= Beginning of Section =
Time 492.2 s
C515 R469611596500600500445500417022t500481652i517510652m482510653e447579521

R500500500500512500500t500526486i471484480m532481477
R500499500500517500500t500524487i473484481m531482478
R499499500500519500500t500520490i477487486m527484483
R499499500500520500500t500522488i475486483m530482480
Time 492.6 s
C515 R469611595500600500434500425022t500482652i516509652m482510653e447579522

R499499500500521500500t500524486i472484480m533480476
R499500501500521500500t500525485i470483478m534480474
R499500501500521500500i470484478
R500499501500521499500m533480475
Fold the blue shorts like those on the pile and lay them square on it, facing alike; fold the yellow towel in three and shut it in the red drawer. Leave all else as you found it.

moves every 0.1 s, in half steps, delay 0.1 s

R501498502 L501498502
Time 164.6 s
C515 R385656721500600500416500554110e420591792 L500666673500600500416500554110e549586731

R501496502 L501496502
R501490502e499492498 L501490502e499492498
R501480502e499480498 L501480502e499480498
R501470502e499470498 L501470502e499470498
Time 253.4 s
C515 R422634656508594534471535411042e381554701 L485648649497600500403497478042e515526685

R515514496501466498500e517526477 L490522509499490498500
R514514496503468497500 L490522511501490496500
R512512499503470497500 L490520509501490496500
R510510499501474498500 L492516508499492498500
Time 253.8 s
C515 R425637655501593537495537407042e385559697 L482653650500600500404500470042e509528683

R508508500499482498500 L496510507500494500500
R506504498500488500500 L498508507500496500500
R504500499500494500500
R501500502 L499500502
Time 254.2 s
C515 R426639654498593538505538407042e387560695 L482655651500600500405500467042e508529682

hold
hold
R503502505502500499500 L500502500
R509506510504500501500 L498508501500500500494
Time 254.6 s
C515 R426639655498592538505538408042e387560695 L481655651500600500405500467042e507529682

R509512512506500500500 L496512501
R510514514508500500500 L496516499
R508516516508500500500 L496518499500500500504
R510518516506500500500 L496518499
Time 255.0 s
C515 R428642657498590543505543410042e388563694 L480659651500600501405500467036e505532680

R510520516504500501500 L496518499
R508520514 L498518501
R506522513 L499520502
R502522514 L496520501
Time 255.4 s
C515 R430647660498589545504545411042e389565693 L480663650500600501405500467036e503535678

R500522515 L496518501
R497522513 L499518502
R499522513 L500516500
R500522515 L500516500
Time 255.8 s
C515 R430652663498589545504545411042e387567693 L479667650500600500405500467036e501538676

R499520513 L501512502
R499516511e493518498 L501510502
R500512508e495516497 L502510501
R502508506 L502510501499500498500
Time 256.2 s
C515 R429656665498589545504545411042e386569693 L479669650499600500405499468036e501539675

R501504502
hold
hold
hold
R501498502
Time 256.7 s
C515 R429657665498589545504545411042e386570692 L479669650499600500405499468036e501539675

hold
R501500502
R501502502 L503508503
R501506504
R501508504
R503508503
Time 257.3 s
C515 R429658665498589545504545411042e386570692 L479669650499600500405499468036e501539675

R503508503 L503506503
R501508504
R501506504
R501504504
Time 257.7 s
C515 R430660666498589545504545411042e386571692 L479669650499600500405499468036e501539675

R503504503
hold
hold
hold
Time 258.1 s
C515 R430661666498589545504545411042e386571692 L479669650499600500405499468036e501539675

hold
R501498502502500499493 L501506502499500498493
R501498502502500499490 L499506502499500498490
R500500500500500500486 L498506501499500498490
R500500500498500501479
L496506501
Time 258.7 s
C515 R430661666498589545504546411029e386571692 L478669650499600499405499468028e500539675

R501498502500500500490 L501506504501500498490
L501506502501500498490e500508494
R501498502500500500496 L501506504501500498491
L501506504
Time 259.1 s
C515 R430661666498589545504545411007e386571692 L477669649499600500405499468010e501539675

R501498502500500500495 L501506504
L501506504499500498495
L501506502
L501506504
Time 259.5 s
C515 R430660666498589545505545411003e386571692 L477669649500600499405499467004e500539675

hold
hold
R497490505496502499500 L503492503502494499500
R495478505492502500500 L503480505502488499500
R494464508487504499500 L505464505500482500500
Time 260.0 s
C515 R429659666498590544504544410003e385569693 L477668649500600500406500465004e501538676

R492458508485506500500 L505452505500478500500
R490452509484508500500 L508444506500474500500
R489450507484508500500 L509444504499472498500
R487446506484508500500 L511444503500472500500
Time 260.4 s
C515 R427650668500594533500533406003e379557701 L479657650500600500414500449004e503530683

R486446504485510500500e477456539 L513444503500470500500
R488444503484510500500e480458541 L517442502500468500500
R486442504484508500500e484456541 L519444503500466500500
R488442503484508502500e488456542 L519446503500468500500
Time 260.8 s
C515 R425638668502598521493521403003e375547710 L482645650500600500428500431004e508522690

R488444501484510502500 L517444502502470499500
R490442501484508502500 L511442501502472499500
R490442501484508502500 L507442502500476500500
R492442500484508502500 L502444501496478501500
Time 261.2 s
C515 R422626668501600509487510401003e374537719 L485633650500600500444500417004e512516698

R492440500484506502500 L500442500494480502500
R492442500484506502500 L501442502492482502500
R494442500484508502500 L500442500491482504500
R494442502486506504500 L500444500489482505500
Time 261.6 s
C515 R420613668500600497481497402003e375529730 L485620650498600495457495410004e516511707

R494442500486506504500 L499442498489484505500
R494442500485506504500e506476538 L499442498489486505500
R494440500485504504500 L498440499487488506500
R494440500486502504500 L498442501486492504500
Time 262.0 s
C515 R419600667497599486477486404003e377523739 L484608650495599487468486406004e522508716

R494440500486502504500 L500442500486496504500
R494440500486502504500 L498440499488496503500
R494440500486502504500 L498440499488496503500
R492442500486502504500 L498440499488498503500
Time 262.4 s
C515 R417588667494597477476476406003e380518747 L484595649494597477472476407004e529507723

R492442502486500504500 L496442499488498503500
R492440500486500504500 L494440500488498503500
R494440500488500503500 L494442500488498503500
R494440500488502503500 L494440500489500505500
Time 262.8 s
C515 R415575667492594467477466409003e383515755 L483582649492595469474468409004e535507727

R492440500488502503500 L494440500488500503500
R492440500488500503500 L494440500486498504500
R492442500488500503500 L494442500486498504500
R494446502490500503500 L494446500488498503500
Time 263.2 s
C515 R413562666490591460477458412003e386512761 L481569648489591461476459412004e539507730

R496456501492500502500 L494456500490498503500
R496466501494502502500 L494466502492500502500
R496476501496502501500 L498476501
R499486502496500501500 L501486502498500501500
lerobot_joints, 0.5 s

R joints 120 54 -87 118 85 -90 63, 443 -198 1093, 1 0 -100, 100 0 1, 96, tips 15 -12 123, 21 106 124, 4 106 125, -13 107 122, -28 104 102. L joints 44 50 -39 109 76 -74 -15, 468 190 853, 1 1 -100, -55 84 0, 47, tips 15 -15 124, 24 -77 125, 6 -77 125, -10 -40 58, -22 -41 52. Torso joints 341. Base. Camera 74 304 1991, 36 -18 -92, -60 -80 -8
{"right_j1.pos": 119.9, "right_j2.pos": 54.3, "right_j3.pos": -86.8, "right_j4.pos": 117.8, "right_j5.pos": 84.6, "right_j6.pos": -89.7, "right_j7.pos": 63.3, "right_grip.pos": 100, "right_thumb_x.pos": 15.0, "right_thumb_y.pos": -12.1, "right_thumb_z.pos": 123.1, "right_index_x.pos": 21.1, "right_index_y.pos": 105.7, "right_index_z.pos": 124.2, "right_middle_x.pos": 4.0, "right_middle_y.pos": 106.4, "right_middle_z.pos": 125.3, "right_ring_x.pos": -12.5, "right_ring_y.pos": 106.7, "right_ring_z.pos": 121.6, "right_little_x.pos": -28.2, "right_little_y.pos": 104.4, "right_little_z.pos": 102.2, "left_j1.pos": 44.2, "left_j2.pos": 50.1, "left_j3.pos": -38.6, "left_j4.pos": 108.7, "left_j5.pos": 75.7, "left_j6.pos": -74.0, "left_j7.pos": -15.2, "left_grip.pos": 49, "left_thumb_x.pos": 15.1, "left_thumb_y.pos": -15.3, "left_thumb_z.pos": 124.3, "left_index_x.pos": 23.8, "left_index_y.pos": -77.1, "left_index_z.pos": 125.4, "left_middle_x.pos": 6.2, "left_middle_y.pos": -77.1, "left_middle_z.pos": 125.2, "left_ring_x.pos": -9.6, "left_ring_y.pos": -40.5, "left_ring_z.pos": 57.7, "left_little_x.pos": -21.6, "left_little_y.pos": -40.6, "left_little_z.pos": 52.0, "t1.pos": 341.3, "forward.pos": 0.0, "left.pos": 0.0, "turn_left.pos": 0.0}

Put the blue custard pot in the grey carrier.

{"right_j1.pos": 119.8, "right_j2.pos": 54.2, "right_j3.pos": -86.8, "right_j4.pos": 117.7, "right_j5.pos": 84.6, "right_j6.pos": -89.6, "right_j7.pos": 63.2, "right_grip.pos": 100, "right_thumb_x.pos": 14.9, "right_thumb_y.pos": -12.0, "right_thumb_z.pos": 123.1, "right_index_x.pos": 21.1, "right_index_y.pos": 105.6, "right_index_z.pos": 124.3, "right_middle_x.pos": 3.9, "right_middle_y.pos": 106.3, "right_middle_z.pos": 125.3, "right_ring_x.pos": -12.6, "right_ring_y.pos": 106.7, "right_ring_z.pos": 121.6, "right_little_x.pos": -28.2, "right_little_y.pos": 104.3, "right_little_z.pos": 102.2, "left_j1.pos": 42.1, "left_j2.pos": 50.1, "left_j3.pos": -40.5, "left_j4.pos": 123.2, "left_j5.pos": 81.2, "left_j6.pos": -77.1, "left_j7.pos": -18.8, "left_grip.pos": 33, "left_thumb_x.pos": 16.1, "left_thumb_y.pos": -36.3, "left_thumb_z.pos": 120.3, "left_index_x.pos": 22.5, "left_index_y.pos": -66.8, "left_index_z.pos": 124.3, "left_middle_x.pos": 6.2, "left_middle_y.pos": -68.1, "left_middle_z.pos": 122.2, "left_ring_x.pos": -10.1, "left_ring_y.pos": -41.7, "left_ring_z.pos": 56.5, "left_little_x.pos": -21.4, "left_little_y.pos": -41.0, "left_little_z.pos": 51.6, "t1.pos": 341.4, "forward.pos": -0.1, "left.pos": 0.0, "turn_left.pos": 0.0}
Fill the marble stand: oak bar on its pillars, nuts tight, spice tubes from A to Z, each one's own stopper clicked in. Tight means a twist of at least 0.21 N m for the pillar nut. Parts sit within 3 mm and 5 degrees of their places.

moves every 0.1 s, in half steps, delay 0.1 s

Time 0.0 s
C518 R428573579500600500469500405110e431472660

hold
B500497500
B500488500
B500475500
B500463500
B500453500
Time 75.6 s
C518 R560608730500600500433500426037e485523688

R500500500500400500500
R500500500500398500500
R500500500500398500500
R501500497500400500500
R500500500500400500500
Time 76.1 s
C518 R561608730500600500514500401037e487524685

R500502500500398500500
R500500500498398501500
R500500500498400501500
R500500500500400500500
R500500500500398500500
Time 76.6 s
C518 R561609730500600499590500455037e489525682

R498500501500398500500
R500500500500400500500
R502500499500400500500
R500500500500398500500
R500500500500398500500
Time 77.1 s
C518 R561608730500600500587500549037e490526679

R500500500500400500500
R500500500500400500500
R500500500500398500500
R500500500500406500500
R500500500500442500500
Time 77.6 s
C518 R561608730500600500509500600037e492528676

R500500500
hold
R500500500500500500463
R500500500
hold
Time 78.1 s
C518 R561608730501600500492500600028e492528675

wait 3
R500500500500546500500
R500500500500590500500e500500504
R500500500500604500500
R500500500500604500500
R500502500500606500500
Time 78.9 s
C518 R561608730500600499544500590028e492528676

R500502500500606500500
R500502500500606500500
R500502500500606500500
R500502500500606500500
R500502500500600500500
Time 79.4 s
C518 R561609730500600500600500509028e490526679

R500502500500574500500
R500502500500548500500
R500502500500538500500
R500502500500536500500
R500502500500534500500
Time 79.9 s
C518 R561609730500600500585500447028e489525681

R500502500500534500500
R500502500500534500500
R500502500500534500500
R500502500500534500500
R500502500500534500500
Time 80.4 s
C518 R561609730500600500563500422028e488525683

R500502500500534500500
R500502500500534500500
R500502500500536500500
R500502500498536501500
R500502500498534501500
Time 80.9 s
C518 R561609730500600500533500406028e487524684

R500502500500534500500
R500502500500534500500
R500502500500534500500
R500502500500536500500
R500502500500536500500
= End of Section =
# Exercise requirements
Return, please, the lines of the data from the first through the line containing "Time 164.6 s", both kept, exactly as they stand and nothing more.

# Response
Time 492.2 s
C515 R469611596500600500445500417022t500481652i517510652m482510653e447579521

R500500500500512500500t500526486i471484480m532481477
R500499500500517500500t500524487i473484481m531482478
R499499500500519500500t500520490i477487486m527484483
R499499500500520500500t500522488i475486483m530482480
Time 492.6 s
C515 R469611595500600500434500425022t500482652i516509652m482510653e447579522

R499499500500521500500t500524486i472484480m533480476
R499500501500521500500t500525485i470483478m534480474
R499500501500521500500i470484478
R500499501500521499500m533480475
Fold the blue shorts like those on the pile and lay them square on it, facing alike; fold the yellow towel in three and shut it in the red drawer. Leave all else as you found it.

moves every 0.1 s, in half steps, delay 0.1 s

R501498502 L501498502
Time 164.6 s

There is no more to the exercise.